Elucidating variable disease severity of X-linked adrenoleukodystrophy through multiomics and metagenomics of gut microbiome

Abstract

[eng] X-linked adrenoleukodystrophy (X-ALD) is a rare and devastating neurodegenerative disorder characterized by inflammatory demyelination of the brain and/or axonal degeneration in the spinal cord. This arises from a loss-of-function mutation in the ABCD1 gene, a peroxisomal transporter protein. Consequently, very long-chain fatty acids (VLCFAs) accumulate in tissues and plasma, serving as a pathognomonic biomarker for the disease. X-ALD manifests in three main phenotypes: childhood and adult cerebral X-ALD (ccALD and cAMN, respectively) and adrenomyeloneuropathy (AMN). Notably, these phenotypes can occur within a single family, suggesting a complex interplay of genetic, environmental, and stochastic factors influencing disease expressivity. This thesis employed untargeted metabolomic analysis to identify a distinct metabolic signature within the normal-appearing white matter of X-ALD patient brains. Additionally, shotgun metagenomic analysis of fecal samples revealed bacterial adaptations indicative of environmental stress in X-ALD patients. These adaptations included an upregulation of pathways associated with redox metabolism, bacterial biofilm production, and lipopolysaccharide (LPS) modification. Furthermore, we observed perturbations in branched-chain amino acids, likely a consequence of gut microbiota dysbiosis. We quantified neuronal and glial biomarkers like neurofilament light chain (NfL), glial fibrillary acidic protein (GFAP), ubiquitin C-terminal hydrolase L1 (UCHL1), and TAU protein levels in both plasma and cerebrospinal fluid (CSF) across the different X-ALD phenotypes.

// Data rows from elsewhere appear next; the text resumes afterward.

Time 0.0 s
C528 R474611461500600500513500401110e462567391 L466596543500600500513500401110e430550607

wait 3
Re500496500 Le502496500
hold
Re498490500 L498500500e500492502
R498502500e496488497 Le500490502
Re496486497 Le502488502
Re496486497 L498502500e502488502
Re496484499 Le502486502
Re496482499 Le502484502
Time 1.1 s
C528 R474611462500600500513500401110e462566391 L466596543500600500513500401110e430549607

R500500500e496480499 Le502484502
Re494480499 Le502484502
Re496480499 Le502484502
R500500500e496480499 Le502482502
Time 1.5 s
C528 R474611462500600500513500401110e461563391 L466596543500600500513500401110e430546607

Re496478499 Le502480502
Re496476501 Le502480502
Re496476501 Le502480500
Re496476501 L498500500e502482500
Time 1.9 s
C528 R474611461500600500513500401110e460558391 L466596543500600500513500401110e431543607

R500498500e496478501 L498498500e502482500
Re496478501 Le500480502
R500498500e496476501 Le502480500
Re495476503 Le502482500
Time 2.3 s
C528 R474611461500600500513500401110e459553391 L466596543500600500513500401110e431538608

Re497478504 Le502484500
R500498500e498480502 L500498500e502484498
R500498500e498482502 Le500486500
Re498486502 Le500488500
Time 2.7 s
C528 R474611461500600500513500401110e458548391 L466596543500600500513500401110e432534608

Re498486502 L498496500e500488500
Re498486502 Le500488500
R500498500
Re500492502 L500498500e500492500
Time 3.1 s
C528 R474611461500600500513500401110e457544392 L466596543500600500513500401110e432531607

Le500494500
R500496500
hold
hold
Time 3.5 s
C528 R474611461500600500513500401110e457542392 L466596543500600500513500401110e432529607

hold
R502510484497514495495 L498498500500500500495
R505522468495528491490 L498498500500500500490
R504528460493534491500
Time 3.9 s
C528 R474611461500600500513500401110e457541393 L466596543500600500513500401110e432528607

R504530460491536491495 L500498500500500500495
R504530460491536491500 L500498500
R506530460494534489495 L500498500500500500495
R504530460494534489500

Notably, NfL and GFAP exhibited significantly greater elevations in cerebral X-ALD compared to AMN patients in both fluids. Interestingly, NfL, but not GFAP, emerged as a potential predictive marker for patients at risk of conversion to the rapidly progressive cerebral form of the disease. Additionally, we observed a decrease in plasma methionine levels specifically in cerebral X-ALD patients, while levels remained unaltered in AMN patients. Importantly, methionine levels exhibited an inverse correlation with NfL levels specifically in the cerebral X-ALD cohort. Furthermore, this work confirmed the presence of two established hallmarks of X-ALD pathogenesis: mitochondrial dysfunction and inflammation. We observed

elevated levels of mitochondrial DNA (mtDNA) and GDF15, supporting these established features. The findings presented in this thesis shed light on the potential significance of altered metabolite profiles in X-ALD pathogenesis, particularly their association with mitochondrial dysfunction, impaired myelinogenesis, and neuroinflammatory processes. We highlight the importance of plasma methionine as a readily accessible and measurable biomarker, especially in the context of cerebral inflammatory X-ALD. Additionally, this work proposes a novel hypothesis suggesting that gut microbiota dysbiosis may contribute to some of the metabolic alterations observed in X-ALD patients. Our human studies identified several disrupted homeostatic pathways, some of which may hold promise as potential therapeutic targets. This suggests the possibility of a multi-targeted therapeutic approach for X-ALD. Such an approach could combine medications to normalize amino acid levels, mitigate gut microbiota alterations, and potentially reduce intestinal inflammation, leading to synergistic and disease-modifying effects. Moreover, the assessment of plasma methionine levels holds significant promise as a valuable metric for monitoring disease activity and progression in clinical trials aimed at addressing demyelination in cerebral X-ALD patients.